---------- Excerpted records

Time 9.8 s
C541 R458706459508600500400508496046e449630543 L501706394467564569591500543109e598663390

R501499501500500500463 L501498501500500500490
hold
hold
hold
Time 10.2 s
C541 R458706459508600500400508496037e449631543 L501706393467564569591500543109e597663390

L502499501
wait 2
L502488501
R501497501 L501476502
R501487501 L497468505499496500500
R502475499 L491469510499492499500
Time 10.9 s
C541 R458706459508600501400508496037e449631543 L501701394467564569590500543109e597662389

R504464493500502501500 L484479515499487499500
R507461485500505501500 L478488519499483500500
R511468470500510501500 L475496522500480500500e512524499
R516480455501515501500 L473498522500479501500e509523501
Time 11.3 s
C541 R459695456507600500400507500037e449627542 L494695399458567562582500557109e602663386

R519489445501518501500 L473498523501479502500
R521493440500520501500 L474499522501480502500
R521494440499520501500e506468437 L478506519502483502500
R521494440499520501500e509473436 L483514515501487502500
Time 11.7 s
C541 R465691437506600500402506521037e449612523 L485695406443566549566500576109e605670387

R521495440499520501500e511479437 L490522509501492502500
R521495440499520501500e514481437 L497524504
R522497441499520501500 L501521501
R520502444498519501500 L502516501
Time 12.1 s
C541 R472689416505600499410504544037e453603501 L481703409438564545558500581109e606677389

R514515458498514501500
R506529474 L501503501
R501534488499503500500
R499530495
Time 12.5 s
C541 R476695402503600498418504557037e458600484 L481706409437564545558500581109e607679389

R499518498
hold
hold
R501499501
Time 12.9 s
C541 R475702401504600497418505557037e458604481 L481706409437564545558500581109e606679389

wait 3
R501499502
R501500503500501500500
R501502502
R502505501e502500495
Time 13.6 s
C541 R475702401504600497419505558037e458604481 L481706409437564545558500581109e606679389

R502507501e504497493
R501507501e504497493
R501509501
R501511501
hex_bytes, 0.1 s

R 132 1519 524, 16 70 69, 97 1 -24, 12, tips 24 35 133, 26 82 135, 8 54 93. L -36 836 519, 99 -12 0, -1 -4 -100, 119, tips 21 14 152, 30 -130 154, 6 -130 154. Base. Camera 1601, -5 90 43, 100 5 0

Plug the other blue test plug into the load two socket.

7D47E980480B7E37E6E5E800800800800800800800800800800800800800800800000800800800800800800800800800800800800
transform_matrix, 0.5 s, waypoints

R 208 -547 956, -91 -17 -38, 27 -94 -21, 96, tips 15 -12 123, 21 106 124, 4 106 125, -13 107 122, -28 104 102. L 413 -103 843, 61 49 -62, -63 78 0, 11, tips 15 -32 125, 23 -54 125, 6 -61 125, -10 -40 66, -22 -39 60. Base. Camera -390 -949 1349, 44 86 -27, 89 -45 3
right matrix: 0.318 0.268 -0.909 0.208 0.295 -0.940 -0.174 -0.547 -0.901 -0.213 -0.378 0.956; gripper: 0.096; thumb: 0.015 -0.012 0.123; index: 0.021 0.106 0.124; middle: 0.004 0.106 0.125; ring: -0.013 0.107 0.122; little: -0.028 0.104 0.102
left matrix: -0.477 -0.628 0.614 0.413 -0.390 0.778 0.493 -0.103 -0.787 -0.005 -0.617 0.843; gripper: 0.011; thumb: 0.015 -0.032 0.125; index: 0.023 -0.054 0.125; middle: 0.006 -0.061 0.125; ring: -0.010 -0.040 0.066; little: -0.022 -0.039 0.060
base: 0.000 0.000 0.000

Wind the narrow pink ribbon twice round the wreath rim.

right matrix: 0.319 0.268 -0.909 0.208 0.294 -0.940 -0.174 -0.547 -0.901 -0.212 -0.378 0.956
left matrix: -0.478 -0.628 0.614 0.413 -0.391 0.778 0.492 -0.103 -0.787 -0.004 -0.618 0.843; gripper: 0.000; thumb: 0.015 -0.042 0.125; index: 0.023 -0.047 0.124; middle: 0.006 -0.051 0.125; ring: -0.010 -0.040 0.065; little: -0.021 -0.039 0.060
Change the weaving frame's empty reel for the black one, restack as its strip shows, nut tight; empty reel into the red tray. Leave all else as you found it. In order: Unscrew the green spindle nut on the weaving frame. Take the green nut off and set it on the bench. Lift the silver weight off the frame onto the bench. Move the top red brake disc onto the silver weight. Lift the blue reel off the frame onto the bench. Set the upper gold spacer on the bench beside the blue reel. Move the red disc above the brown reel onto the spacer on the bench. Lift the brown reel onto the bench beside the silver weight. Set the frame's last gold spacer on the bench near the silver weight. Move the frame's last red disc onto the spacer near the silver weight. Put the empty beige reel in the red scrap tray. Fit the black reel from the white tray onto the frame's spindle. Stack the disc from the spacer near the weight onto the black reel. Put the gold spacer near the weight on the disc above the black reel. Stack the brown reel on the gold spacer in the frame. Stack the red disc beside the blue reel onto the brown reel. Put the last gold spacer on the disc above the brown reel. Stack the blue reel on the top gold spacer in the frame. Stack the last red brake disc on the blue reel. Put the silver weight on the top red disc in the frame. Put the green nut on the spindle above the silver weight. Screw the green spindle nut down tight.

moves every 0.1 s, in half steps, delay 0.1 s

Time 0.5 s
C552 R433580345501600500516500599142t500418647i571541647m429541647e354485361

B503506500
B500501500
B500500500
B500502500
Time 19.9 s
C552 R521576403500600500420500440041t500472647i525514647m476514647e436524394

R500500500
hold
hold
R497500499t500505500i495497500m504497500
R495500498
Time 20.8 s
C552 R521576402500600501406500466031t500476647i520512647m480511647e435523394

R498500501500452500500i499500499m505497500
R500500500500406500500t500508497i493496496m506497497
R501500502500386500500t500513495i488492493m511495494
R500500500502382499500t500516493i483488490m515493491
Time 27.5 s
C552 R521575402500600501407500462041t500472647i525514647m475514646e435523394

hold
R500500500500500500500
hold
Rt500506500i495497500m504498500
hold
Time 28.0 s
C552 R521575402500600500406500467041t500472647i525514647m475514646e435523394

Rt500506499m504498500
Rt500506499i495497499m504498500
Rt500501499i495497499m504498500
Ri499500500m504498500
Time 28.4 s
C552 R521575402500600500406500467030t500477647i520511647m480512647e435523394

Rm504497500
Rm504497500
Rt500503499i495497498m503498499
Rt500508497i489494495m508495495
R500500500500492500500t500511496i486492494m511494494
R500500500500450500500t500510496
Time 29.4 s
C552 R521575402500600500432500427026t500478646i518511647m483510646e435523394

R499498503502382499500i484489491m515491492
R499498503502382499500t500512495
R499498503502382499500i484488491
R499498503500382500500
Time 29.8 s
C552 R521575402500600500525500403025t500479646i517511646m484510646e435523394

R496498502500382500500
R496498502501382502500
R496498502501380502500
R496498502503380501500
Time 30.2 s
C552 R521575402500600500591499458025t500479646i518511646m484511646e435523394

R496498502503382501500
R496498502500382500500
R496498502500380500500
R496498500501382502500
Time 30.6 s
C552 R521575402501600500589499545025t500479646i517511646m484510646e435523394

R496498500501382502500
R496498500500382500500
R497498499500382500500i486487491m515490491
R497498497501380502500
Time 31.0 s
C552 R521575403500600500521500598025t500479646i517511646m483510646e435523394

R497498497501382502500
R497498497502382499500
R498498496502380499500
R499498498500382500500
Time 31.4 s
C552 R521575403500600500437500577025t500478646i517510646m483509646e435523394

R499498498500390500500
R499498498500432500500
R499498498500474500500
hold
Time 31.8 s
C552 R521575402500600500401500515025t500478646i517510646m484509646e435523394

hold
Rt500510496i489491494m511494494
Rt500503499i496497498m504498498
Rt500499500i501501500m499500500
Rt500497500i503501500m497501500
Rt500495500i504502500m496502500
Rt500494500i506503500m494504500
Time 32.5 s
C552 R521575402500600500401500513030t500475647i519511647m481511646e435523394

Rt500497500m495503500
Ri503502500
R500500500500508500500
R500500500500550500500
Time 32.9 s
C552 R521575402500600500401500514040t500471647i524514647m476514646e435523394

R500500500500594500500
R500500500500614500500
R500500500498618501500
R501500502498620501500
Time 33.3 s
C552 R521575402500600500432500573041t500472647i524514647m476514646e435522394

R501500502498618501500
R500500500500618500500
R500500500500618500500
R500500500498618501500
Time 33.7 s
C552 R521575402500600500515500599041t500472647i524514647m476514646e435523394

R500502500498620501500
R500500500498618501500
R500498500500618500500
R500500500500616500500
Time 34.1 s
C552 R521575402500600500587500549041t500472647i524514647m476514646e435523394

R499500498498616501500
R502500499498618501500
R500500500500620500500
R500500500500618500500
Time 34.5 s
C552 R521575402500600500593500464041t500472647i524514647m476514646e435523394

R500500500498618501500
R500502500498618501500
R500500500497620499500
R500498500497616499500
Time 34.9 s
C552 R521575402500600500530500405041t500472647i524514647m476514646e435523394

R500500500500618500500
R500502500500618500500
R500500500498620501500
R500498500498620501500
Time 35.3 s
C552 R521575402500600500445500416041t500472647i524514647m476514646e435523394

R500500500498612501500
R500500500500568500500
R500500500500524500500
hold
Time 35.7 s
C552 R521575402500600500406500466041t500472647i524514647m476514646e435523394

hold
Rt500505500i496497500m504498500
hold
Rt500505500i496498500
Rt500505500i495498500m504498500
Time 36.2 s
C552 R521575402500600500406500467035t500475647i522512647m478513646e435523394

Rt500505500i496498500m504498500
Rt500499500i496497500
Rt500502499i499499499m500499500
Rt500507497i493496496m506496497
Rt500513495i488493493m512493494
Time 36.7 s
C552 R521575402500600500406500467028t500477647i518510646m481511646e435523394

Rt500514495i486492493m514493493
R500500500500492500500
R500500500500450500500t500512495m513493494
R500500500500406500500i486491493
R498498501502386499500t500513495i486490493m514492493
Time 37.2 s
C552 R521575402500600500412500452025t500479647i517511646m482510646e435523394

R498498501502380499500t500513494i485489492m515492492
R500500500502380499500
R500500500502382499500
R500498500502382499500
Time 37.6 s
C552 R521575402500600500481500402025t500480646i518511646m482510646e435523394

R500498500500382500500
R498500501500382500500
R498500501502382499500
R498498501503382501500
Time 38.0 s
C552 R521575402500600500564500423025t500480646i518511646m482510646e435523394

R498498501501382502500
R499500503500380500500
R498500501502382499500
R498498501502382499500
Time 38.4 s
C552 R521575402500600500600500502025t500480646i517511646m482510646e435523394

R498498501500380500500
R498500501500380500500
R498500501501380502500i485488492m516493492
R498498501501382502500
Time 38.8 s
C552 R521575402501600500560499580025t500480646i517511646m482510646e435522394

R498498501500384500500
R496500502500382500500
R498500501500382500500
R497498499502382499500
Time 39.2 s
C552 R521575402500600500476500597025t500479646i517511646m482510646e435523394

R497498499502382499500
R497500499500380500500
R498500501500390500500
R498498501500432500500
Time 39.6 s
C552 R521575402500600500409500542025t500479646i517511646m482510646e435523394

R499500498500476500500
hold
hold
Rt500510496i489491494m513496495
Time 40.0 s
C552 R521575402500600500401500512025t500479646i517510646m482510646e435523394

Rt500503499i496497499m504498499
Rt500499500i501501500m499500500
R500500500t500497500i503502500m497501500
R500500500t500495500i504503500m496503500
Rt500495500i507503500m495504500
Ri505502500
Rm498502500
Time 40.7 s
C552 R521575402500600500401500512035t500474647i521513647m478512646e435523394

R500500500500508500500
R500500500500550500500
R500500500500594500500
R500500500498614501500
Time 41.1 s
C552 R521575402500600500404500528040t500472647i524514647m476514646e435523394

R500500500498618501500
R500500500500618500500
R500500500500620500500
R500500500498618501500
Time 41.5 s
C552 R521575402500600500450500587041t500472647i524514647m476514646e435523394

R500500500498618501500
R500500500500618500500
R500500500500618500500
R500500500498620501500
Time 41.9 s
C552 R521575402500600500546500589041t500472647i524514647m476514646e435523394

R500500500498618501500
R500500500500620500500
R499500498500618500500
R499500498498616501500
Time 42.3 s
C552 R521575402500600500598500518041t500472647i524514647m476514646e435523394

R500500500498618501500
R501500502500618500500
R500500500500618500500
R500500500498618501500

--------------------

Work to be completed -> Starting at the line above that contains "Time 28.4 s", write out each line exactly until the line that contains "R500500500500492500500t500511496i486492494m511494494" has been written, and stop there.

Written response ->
Time 28.4 s
C552 R521575402500600500406500467030t500477647i520511647m480512647e435523394

Rm504497500
Rm504497500
Rt500503499i495497498m503498499
Rt500508497i489494495m508495495
R500500500500492500500t500511496i486492494m511494494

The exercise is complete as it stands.